Monday, June 30, 2008

British Writers' Writing Rooms - Fascinating!

I ADORED this piece from the British paper, The Guardian. It's a survey and collection of writers' writing rooms. My Mom would have loved this. There's a picture and then a paragraph or two of commentary about the space and/or writing habits. It's really fascinating.

Here are the writers I knew of and whose rooms I checked out:
Charles Darwin, Virginia Wolfe, Rudyard Kipling (espeically interesting having just watched the Masterpiece drama, My Boy Jack), George Bernard Shaw, Roald Dahl, Simon Gray, Martin Amis (very amusing, of course), Seamus Heany, Alain de Botton (I actually had an email correspondence with him, long ago - I love his books), Margaret Drabble, Ian Rankin, Antonia Fraser, David Lodge, AS Byatt (sister of Drabble), Hillary Mantel, Sarah Waters, David Hare.

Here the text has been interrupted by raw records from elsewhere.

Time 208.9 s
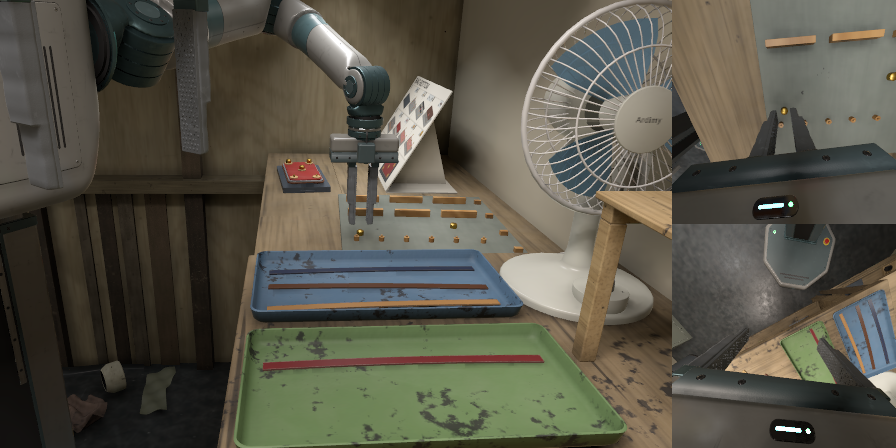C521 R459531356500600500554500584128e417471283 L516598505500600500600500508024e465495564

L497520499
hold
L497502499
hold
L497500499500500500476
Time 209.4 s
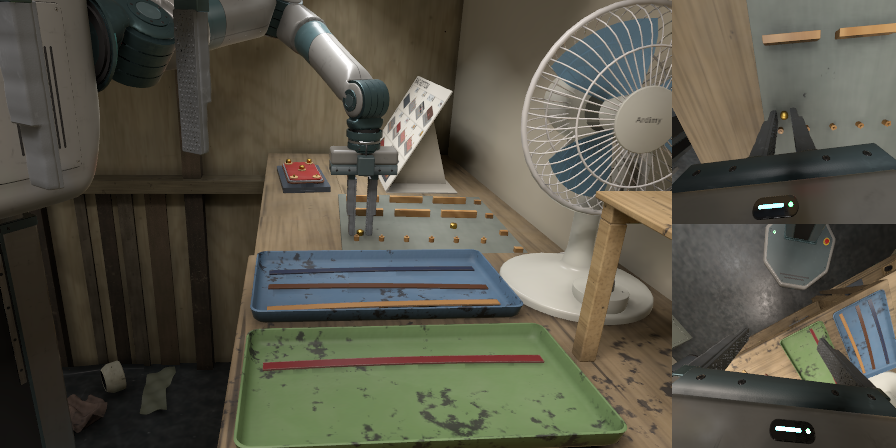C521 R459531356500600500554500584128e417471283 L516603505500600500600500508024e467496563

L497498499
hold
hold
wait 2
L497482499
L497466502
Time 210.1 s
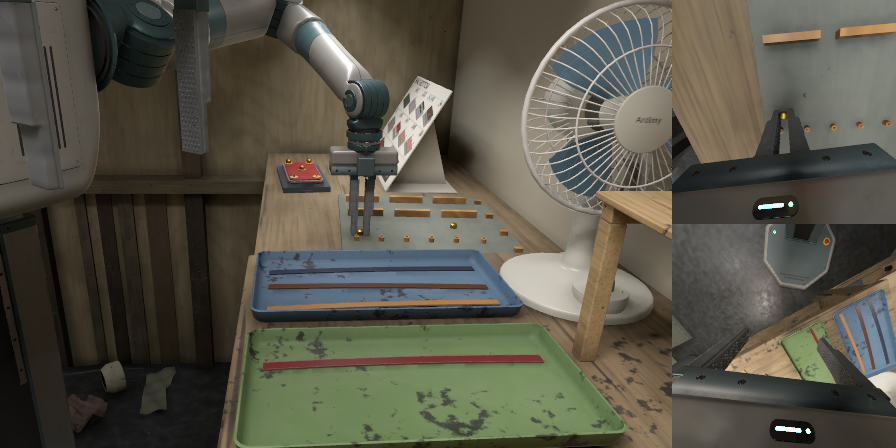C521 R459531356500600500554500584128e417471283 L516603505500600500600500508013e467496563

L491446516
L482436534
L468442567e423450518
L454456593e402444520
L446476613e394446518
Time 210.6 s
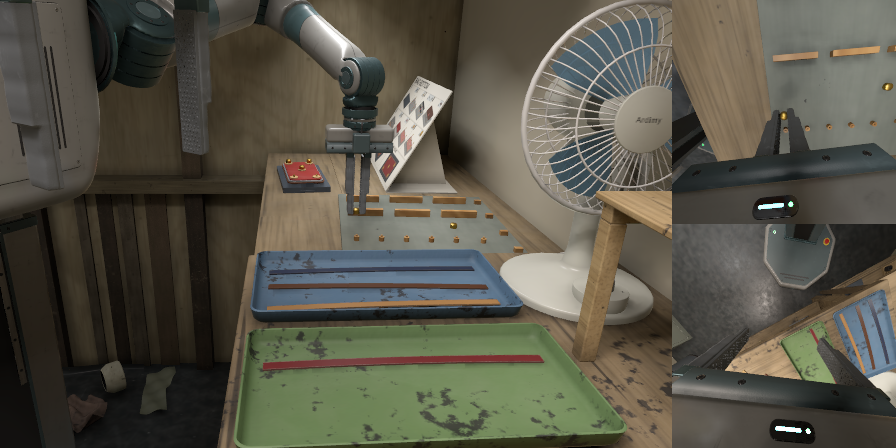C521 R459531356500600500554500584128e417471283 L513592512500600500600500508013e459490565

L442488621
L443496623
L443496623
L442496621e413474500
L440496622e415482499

A Change of Climate by Hillary Mantel was one of two of my mother's favorite novels (The other is The Red and the Black by Stendahl). She liked a lot of Mantel's books. Mantel excerpts her new novel on Cromwell in the current issue of The New York Review of Books.

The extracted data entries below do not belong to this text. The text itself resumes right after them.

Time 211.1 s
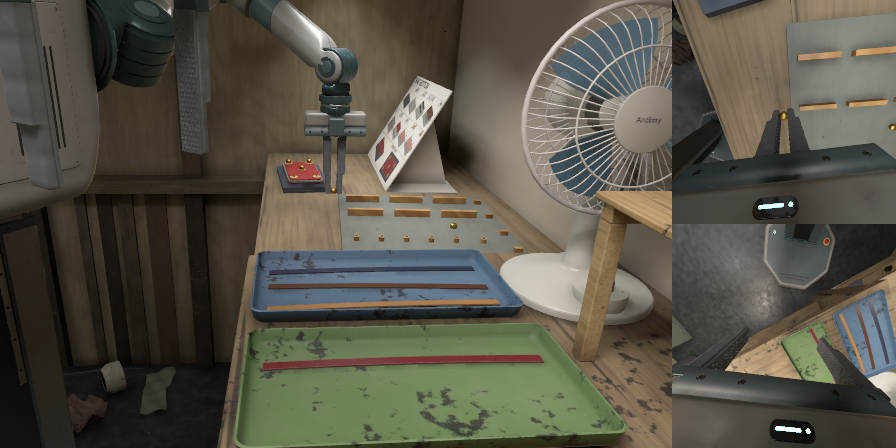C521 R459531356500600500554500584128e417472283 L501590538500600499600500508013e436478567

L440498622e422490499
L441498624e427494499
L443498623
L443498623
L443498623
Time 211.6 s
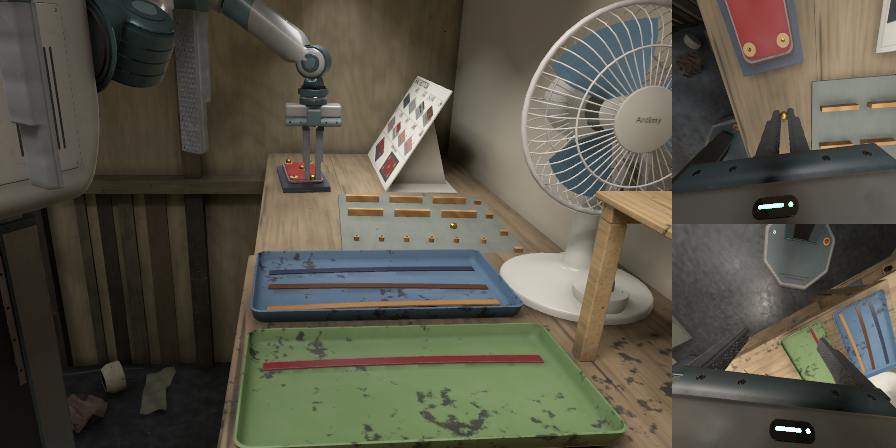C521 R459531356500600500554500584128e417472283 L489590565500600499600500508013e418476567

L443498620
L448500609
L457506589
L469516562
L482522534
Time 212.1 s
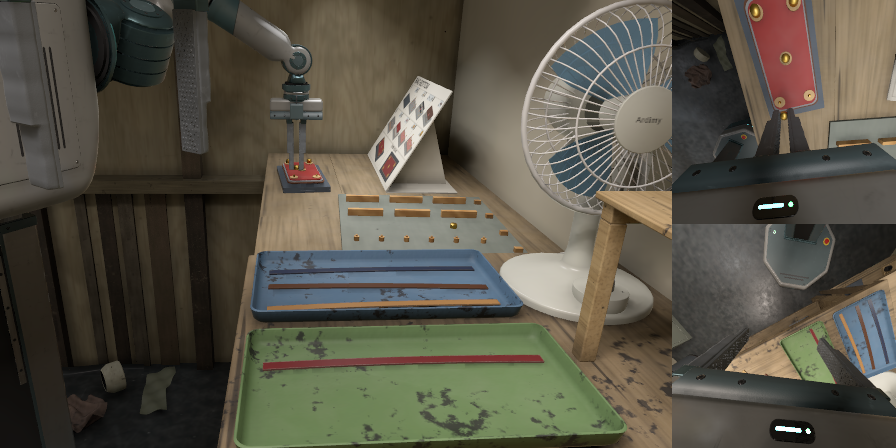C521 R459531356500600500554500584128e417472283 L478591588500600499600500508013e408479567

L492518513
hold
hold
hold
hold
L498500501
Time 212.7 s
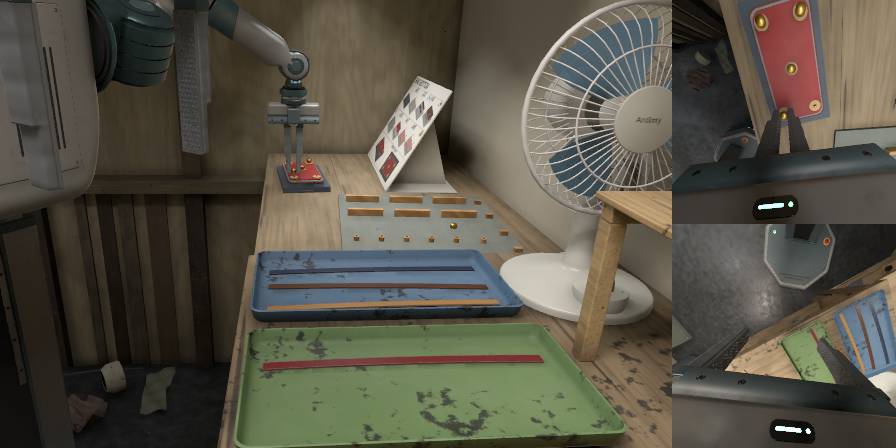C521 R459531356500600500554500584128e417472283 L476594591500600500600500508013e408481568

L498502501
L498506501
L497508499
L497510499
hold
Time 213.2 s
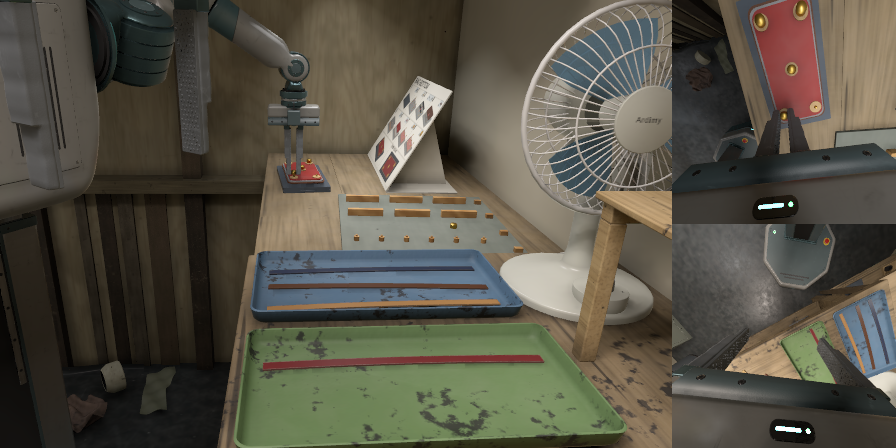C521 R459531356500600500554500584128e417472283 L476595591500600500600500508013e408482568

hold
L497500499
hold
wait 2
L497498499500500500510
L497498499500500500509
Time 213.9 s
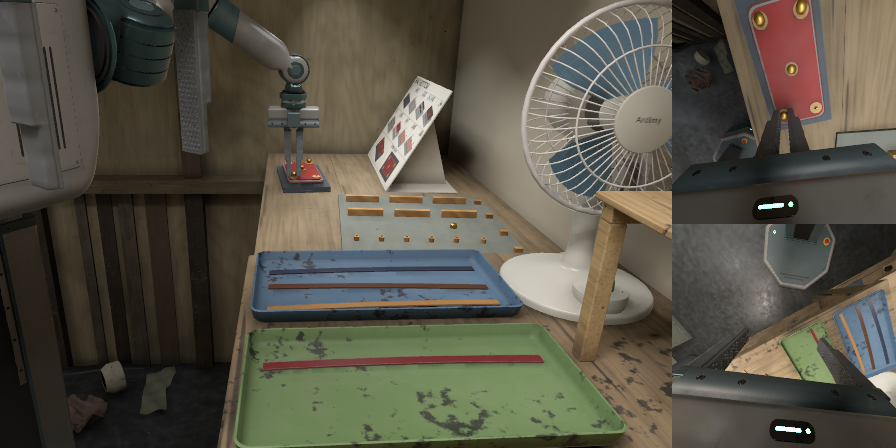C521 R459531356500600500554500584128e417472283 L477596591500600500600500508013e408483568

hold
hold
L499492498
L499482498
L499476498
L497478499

What I noticed were two things:
  1. how ordinary the rooms are
  2. how many of their desks face out a window
It struck me I situated and designed my own writing space well, by comparision. (One of the above has a bed for naps. I do too). I looked at these and thought I'd rather write in my own space. I suppose all writers feel that way - that their space is lovely. To me, mine seemed luxurious by comparision, so I suppose I have no excuse. I did yesterday rearrange the furniture so that my desk also faced out the window which has a lovely southern exposure. We'll see if the morning sun with enliven creativity.

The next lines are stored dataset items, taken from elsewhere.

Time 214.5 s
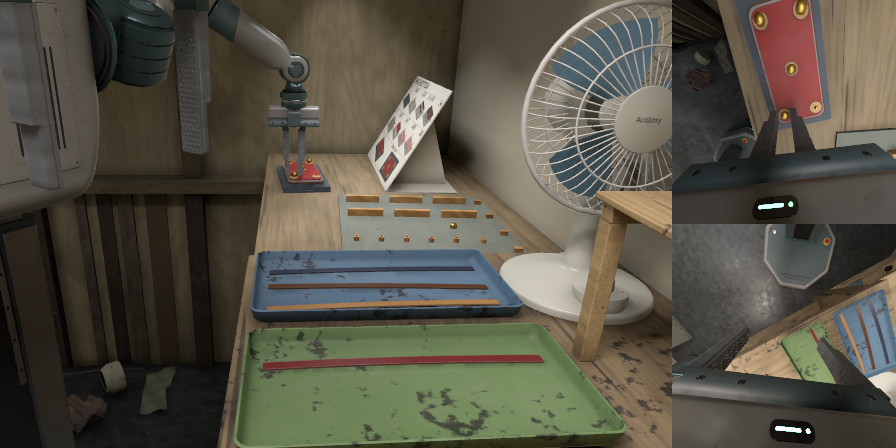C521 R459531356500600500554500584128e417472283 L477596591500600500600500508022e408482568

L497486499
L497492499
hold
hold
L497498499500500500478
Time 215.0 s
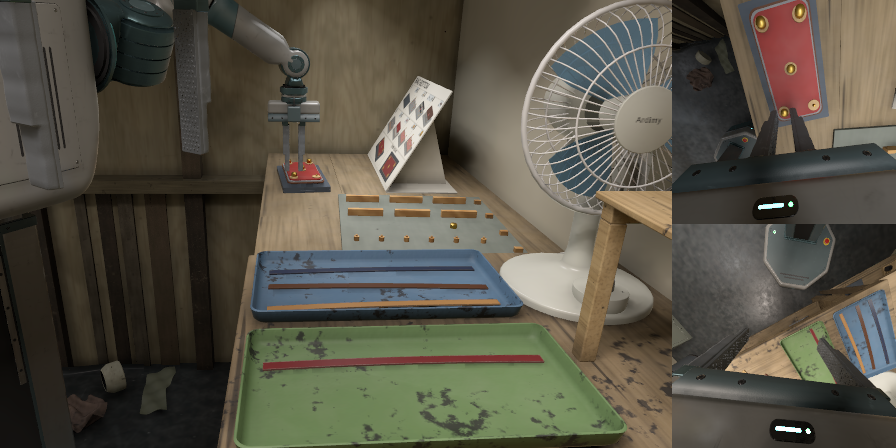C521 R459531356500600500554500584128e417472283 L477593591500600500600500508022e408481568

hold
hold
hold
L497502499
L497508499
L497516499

My favorite is hard to calibrate - some are favorite because the commentary is funny (Lodge, Amis, and Botton). Others are intrigue and are favored because they contrast so with what I conjure the mind of the writing I know. How does that mind function in that room? (Byatt, Drabble, Fraser). Waters' was positively depraved. There wasn't one where I responded, ahh of course - such a place of course inspires such writing.

So interesting what the imagination creates about the object of admiration....

The assembly and interviews were clearly a lot of work. Thank you Guardian! (Imagine a US paper thinking such an exercise would be of interest to their readers).